The 17th Airborne Division, "The Golden Talons", was an airborne infantry division of the United States Army during World War II, commanded by Major General William M. Miley.
Activated in April 1943, the division took part in the Knollwood Maneuver and other exercises that helped ensure that the U.S. Army would retain airborne divisions. It arrived in Britain in August 1944, having missed the Allies' first two large-scale airborne operations: Operation Husky and Operation Neptune.
In Britain, the 17th came under the command of Maj. Gen. Matthew B. Ridgway's XVIII Airborne Corps, a part of Maj. Gen. Lewis H. Brereton's First Allied Airborne Army. It was not chosen to participate in Operation Market Garden, the airborne landings in the Netherlands, as Allied planners believed it had arrived too late and could not be "trained up" in time. After Market Garden, the division was shipped to France and then Belgium to fight in the Ardennes during the Battle of the Bulge. The 17th gained its first Medal of Honor during its time fighting in the Ardennes, and was then withdrawn to Luxembourg to prepare for an assault over the River Rhine. In March 1945, the division participated in its only airborne operation, dropping alongside the British 6th Airborne Division as a part of Operation Varsity, during which it gained three more Medals of Honor. The division advanced through Northern Germany until the end of World War II, when it briefly undertook occupation duties in Germany before shipping back to the United States. It was inactivated in September 1945, although it was briefly reactivated as a training division between 1948 and 1949.
Formation
The German Armed Forces pioneered the use of large-scale airborne formations, first during the invasion of Norway and Denmark and later that year during the assaults on the Netherlands and Belgium in 1940 and later in the Battle of Crete in 1941. The Allied governments were aware of the success of these operations (but not of the heavy German casualties incurred, particularly during the assault on the Netherlands and the invasion of Crete) and decided to form their own airborne formations. This decision would eventually lead to the creation of five American and two British airborne divisions, as well as many smaller units. The 17th Airborne Division was activated on 15 April 1943 at Camp Mackall in North Carolina, under the command of the newly promoted Major General William Miley, a veteran of World War I. The division was originally composed of the 513th Parachute Infantry Regiment, activated on 11 January 1943 at Fort Benning, the 193rd Glider Infantry Regiment, and the 194th Glider Infantry Regiment. The official dedication ceremony for the unit took place on 1 May 1943, with thousands of civilian and military spectators, including Major General Elbridge Chapman, overall commander of Airborne Command and of all American airborne forces during World War II.

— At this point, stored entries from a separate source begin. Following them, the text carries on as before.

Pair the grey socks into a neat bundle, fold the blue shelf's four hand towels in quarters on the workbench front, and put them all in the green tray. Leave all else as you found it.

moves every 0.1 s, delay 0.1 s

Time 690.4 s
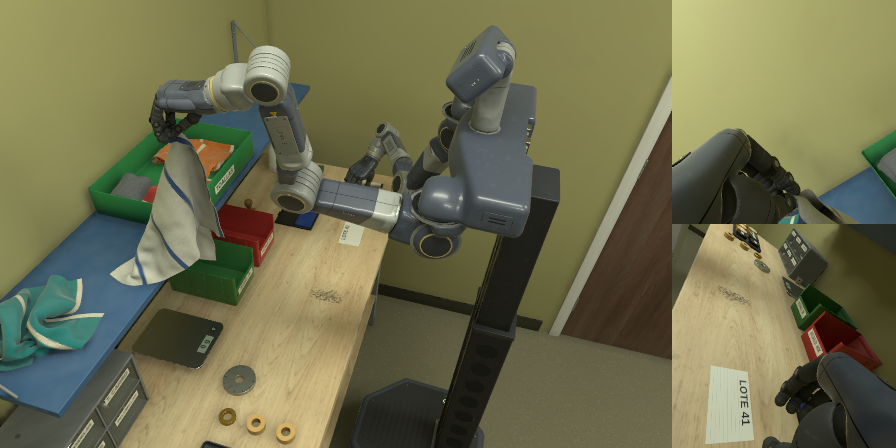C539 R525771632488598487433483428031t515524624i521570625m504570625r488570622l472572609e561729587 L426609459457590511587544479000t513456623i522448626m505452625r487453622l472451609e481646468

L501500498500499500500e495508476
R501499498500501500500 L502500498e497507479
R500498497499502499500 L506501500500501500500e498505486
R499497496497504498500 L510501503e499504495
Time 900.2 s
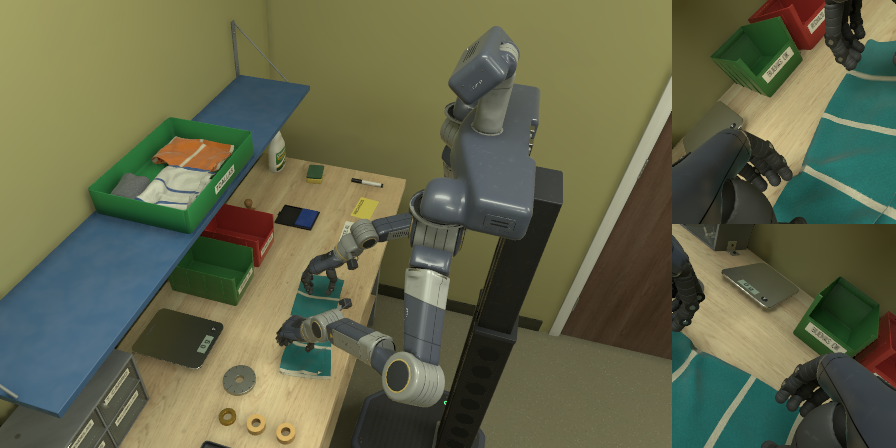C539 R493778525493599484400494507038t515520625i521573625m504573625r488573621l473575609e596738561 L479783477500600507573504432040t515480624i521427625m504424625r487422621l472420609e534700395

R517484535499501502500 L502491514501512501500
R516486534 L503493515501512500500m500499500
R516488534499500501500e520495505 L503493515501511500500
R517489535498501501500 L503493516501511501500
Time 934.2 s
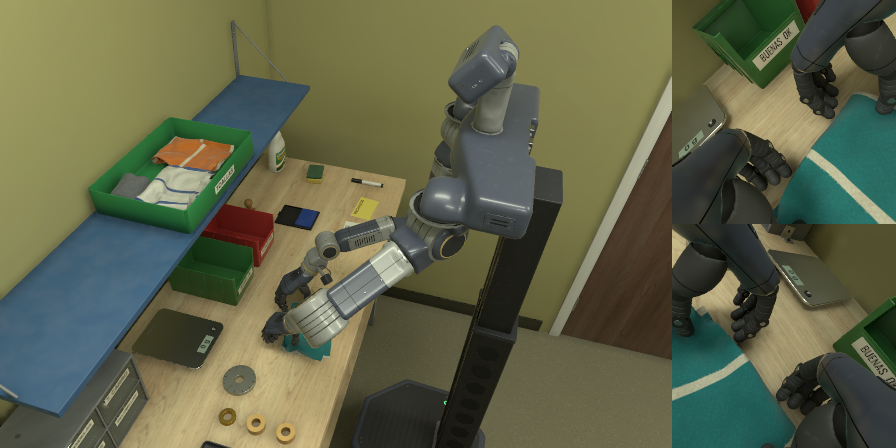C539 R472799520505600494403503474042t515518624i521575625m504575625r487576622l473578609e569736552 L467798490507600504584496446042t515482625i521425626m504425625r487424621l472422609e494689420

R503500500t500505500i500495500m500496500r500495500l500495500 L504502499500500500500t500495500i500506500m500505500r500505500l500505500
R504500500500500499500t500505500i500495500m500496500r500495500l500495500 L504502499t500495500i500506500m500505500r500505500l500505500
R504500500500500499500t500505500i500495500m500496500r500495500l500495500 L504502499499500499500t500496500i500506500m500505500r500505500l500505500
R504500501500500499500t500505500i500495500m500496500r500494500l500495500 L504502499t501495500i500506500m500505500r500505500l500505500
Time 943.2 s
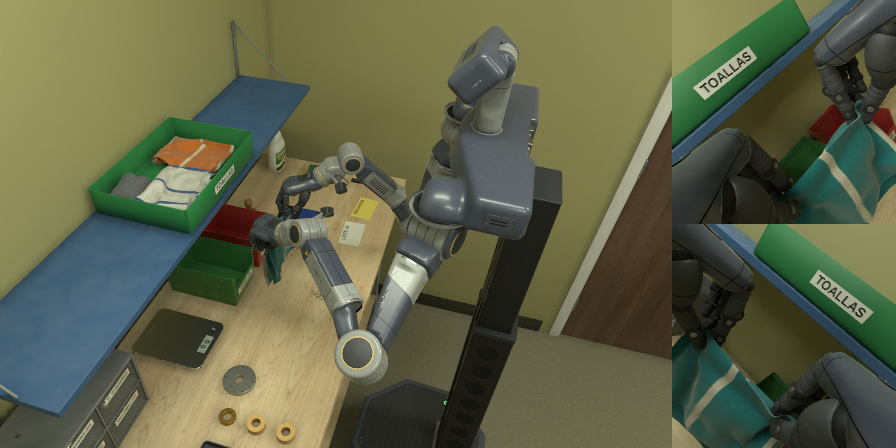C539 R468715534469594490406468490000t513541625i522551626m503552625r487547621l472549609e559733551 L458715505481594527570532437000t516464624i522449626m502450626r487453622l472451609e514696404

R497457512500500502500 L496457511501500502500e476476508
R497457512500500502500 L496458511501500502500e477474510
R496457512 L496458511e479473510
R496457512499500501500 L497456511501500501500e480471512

thumb|left|[[William M. Miley|William Miley, seen here as a brigadier general, commanded the 17th Airborne Division for the entirety of its activation.]]Once activated, the division remained in the United States for training and exercises. As the division, like all airborne units, was intended to be an elite formation, the training regime was extremely arduous. There were and towers built from which prospective airborne troops would jump off of to simulate landing by parachute, lengthy forced marches and practice jumps from transport aircraft; to pause in the doorway of an aircraft during a practice jump resulted in an automatic failure for the candidate. The resultant failure rate was accordingly high, but there was never a shortage of candidates, especially for the American divisions, as the rate of pay was much higher than that of an ordinary infantryman. The Commanding General (CG) of the U.S. 11th Airborne Division, Major General Joseph May Swing, had been temporarily assigned to act as airborne advisor to General Dwight D. Eisenhower, the Supreme Allied Commander in the Mediterranean, for the invasion of Sicily, and had observed the airborne assault, which went badly. The U.S. 82nd Airborne Division had been deployed by both parachute and glider and had suffered high casualties, leading to a perception that it had failed to achieve many of its objectives.
Swing Board
General Eisenhower had reviewed the airborne role in Operation Husky, and had concluded that large-scale formations were too difficult to control in combat to be practical. Lieutenant General Lesley J. McNair, commander of Army Ground Forces, had similar misgivings: once an airborne supporter, he had been greatly disappointed by their performance in North Africa and, more recently, Sicily. However, other high-ranking officers believed otherwise, notably the U.S. Army Chief of Staff, George Marshall. He persuaded Eisenhower to set up a review board and to withhold judgement on the effectiveness of divisional-sized airborne forces until a large-scale maneuver could be tried in December. When Swing returned to the United States to resume command of the 11th Airborne Division in mid-September 1943, he had an additional role. McNair ordered him to form a committee–the Swing Board–composed of U.S. Army Air Forces, parachute and glider infantry, and artillery officers to arrange a large-scale maneuver that would effectively decide the fate of the divisional-sized airborne force. The maneuver would also provide both divisions with further airborne training, as had occurred several months previously in a large-scale maneuver undertaken by the 82nd and the 101st Airborne Divisions.